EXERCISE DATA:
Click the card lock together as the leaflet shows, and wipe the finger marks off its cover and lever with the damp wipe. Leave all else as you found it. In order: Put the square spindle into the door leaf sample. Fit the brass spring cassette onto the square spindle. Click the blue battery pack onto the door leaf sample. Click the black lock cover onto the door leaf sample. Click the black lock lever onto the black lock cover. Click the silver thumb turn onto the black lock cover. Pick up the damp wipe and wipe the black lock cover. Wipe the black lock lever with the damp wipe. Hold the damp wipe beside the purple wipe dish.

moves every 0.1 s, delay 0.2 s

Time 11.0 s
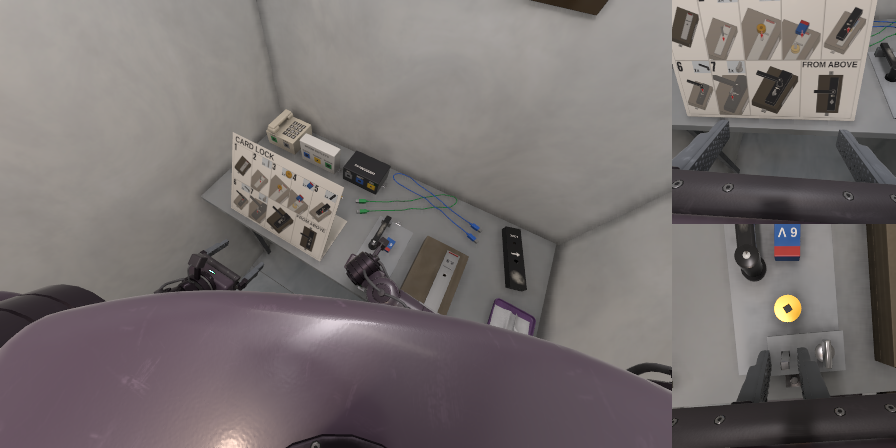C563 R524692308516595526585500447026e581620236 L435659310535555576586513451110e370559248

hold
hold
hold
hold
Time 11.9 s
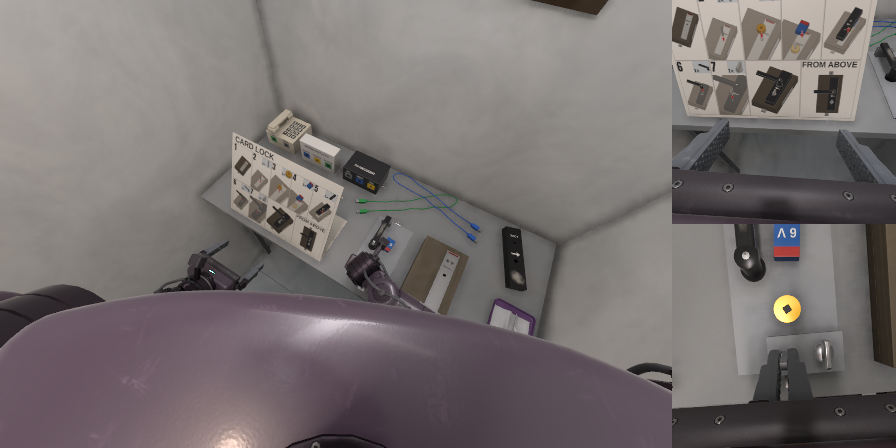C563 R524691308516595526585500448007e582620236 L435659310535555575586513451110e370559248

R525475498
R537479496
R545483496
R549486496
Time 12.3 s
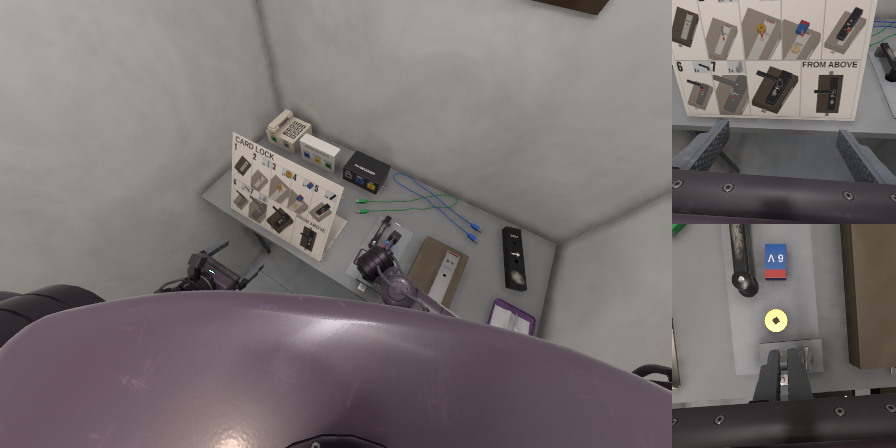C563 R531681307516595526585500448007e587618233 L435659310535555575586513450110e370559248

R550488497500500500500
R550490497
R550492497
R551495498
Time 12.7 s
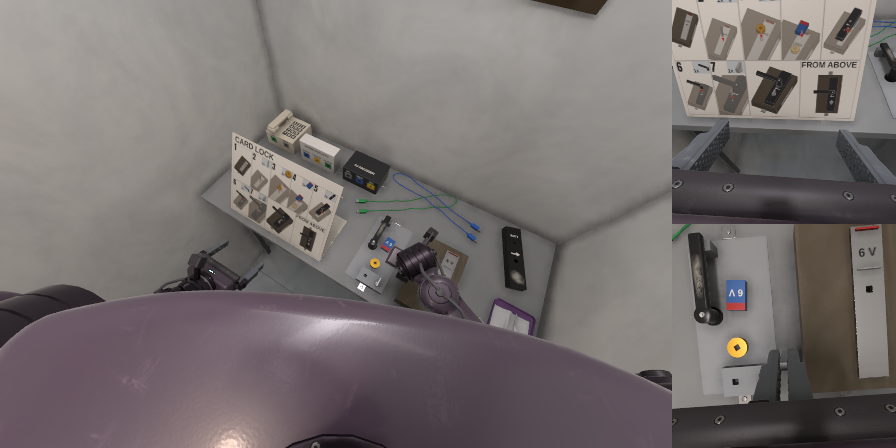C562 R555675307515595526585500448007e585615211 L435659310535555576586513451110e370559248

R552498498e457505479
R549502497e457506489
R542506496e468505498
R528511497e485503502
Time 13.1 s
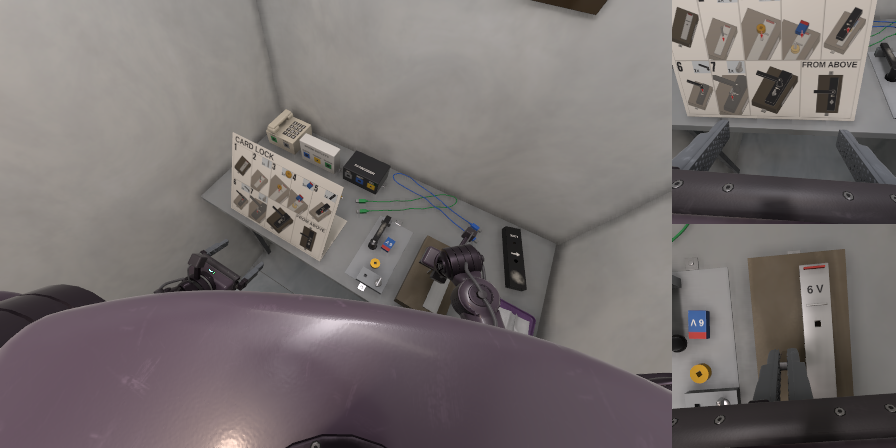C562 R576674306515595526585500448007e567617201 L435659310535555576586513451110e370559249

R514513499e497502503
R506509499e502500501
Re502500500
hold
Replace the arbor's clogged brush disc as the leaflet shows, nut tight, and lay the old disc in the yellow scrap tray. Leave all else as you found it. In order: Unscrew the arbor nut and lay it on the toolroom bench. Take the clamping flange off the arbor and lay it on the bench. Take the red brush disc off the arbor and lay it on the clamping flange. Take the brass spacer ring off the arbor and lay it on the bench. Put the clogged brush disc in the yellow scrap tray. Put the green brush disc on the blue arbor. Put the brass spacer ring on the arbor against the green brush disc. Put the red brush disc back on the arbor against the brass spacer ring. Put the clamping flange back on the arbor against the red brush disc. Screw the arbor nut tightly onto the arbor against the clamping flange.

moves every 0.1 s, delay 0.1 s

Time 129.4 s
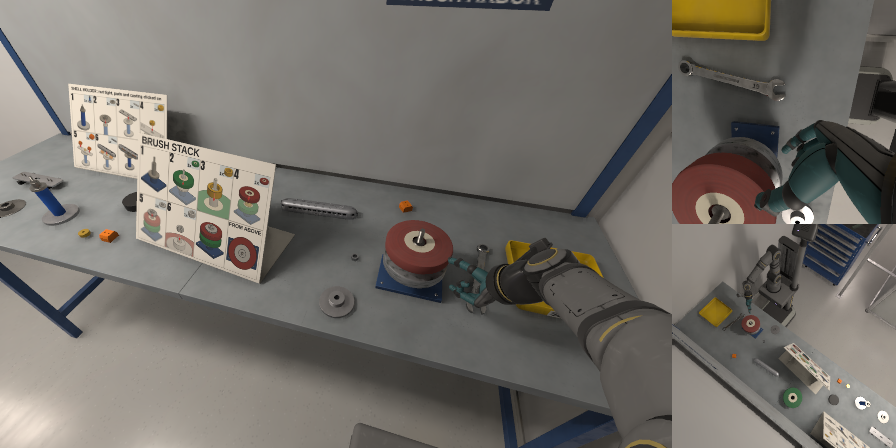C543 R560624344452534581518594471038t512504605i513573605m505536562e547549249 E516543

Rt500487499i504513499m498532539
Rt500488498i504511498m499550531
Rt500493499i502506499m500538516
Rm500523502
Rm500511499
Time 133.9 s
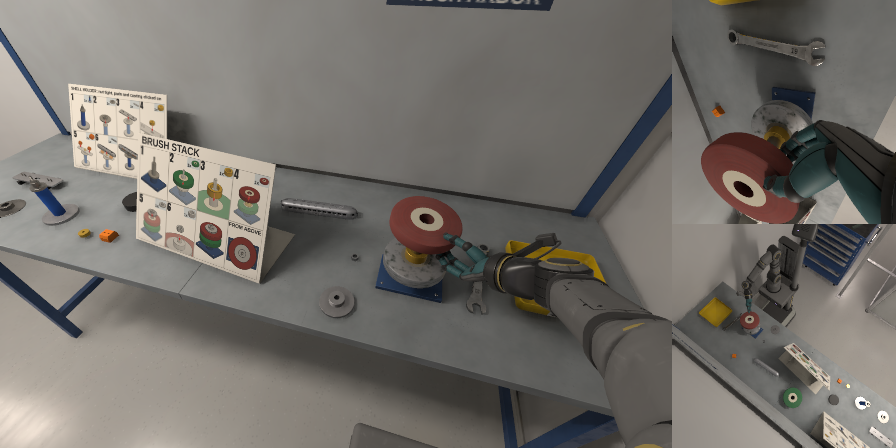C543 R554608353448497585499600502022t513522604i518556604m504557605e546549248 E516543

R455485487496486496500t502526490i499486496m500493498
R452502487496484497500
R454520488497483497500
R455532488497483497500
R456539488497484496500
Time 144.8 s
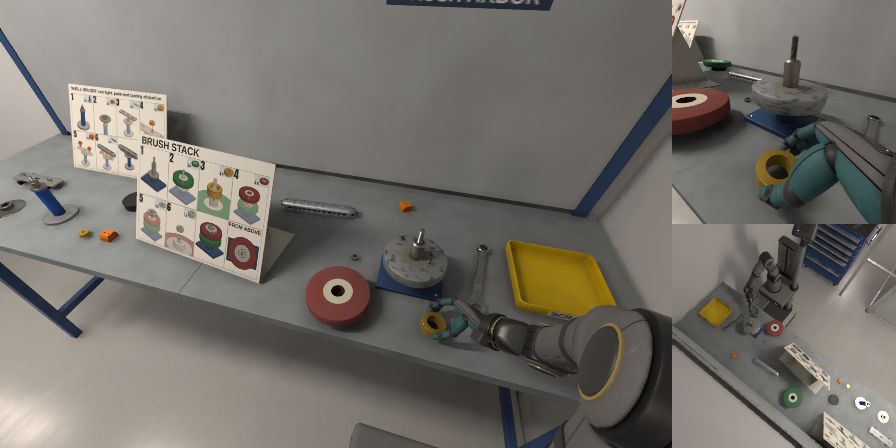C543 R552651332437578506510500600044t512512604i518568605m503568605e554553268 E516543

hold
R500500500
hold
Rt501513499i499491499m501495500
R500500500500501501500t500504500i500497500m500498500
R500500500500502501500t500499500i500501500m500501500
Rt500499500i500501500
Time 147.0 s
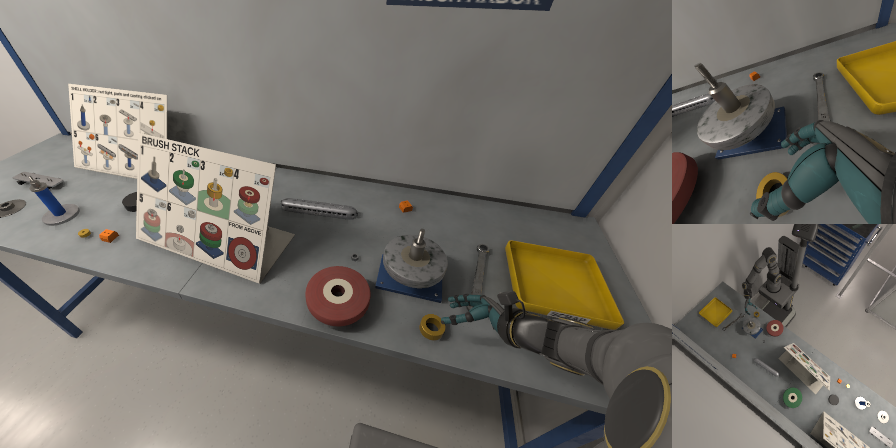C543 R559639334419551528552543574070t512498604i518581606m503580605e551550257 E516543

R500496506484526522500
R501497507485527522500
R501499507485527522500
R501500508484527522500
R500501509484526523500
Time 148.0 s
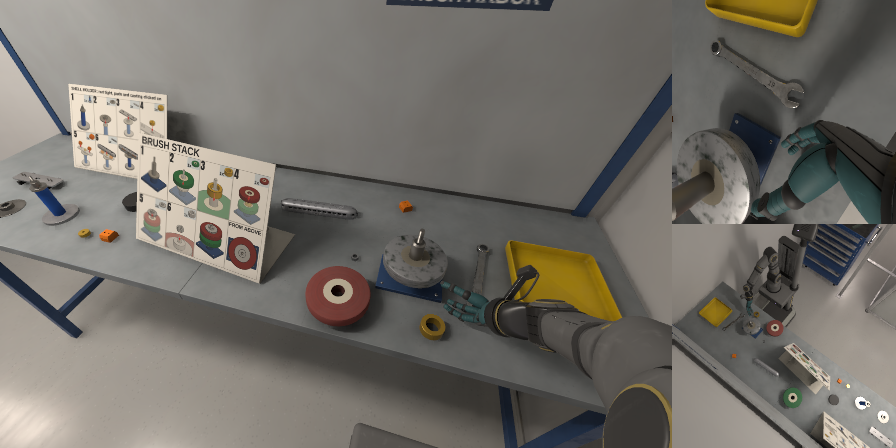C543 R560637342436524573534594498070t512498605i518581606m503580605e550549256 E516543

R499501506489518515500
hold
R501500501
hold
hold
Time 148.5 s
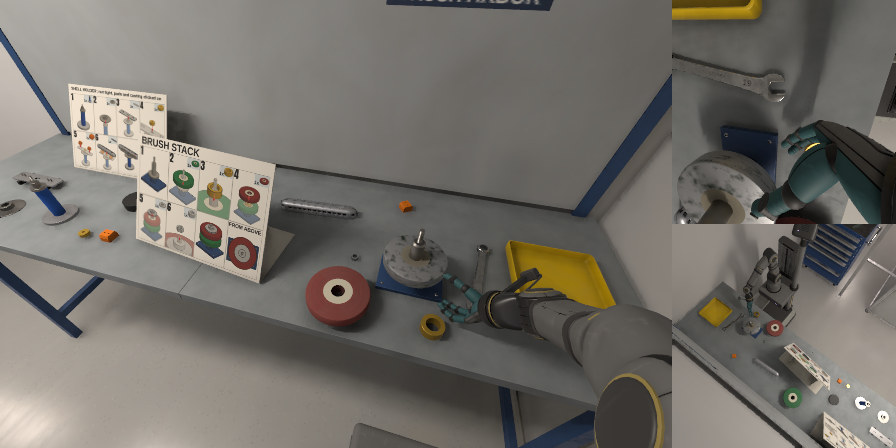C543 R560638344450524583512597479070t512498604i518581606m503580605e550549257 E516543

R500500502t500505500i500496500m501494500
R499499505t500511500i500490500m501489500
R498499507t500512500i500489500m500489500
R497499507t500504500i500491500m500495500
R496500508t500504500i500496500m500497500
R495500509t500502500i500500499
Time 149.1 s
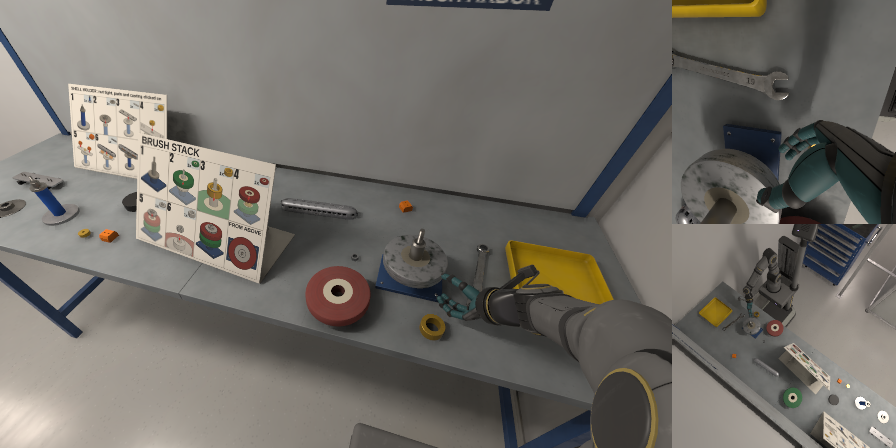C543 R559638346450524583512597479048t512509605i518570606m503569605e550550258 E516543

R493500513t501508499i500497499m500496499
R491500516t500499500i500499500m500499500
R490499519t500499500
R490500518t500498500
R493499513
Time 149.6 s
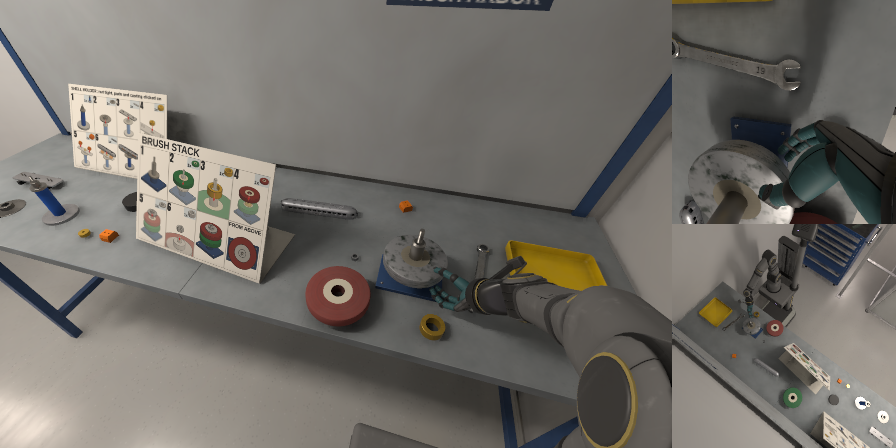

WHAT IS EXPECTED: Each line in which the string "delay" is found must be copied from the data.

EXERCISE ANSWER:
moves every 0.1 s, delay 0.2 s
moves every 0.1 s, delay 0.1 s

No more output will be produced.